Notification liabilities relating to correcting, erasing personal data, or regarding the restriction on handling personal data
Data controller shall inform all relevant addressees of all corrections, erasure or restriction on data handling to whom they have transferred any data, except such notification proves impossible or would require efforts out of proportion with the aim. Upon your request we shall inform you of such addressees.
Rights to transfer data
In compliance with GDPR you have the right to receive from Data controller your personal data you have provided Data controller with in a format that is commonly used and legible with a machine, furthermore, you have the right to transfer such data to a different data controller without being restricted or hindered in doing so in any way by Data controller.
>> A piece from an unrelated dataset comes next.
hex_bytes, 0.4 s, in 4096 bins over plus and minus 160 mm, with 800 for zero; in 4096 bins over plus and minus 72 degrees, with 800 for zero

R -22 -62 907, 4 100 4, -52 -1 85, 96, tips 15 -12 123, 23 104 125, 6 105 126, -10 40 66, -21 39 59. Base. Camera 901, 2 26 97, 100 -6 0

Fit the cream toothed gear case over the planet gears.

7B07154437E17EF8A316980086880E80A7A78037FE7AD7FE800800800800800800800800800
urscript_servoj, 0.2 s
You have the right to transfer data in the following events:
if data handling and processing is based upon consent or contract, and
data handling and processing is done in an automated way.
While exercising the right to transfer your data you have the right – if it is technically feasible – to request Data controller to transfer your personal data to another data controller indicated by you.
The right to object
In compliance with GDPR, for reasons being relating to your situation, you have the right to object to your personal data being handled for legitimate reasons, including profiling. In this case Data controller shall discontinue to handle or process your personal data, except for the event it is proven beyond doubt that such legitimate reasons compel the personal data to be handled which reasons enjoy priority of your interests, rights freedoms, or which are related to putting forward, exercising or protecting legitimate claims.
Should personal data be obtained for business purposes, you have the right to object at any time to your personal data being collected and handled for such reason including profiling as well, in the event such activity is also connected to business interests.
In the event you object to your personal data being collected for business purposes, your personal data may not be handled for such purposes.
Relating to using services connecting to the information society and differing from the directive 2002/58/EK, you may exercise the right to object via automated devices that are based upon technical descriptions.
In the event personal data are handled for scientific, historic research or for statistics, you have the right, for reasons relating to your situation, to object to your personal data being handled, unless the handling of data is necessary for executing tasks of public interest.
Right to submit claims to the Supervisory authority
You have the right to place a complaint with the supervisory authority – especially in the member state relevant to your regular place of presence, work place or the place where the breach has supposedly occurred -, if in your judgement the handling of your personal data breaches the regulations of GDPR.
In Hungary the relevant supervisory authority is: Nemzeti Adatvédelmi és Információszabadság Hatóság (National Authority for Data Protection and Freedom of Information (http://naih.hu/; 1530 Budapest, Pf.: 5.; telephone: +36-1-391-1400; fax: +36-1-391-1410; e-mail: firstname.lastname@example.org).
You are entitled for the effective judicial remedy against the decision of the authority legally binding to you.
You are entitled for effective judicial remedy if the relevant supervisory authority does not deal with the claim, or fails to inform you about the process launched in relation to your claim and its results within three months of submitting your claim
Any proceedings against the supervisory authority may be launched at the court of the member state where the supervisory authority in question is located.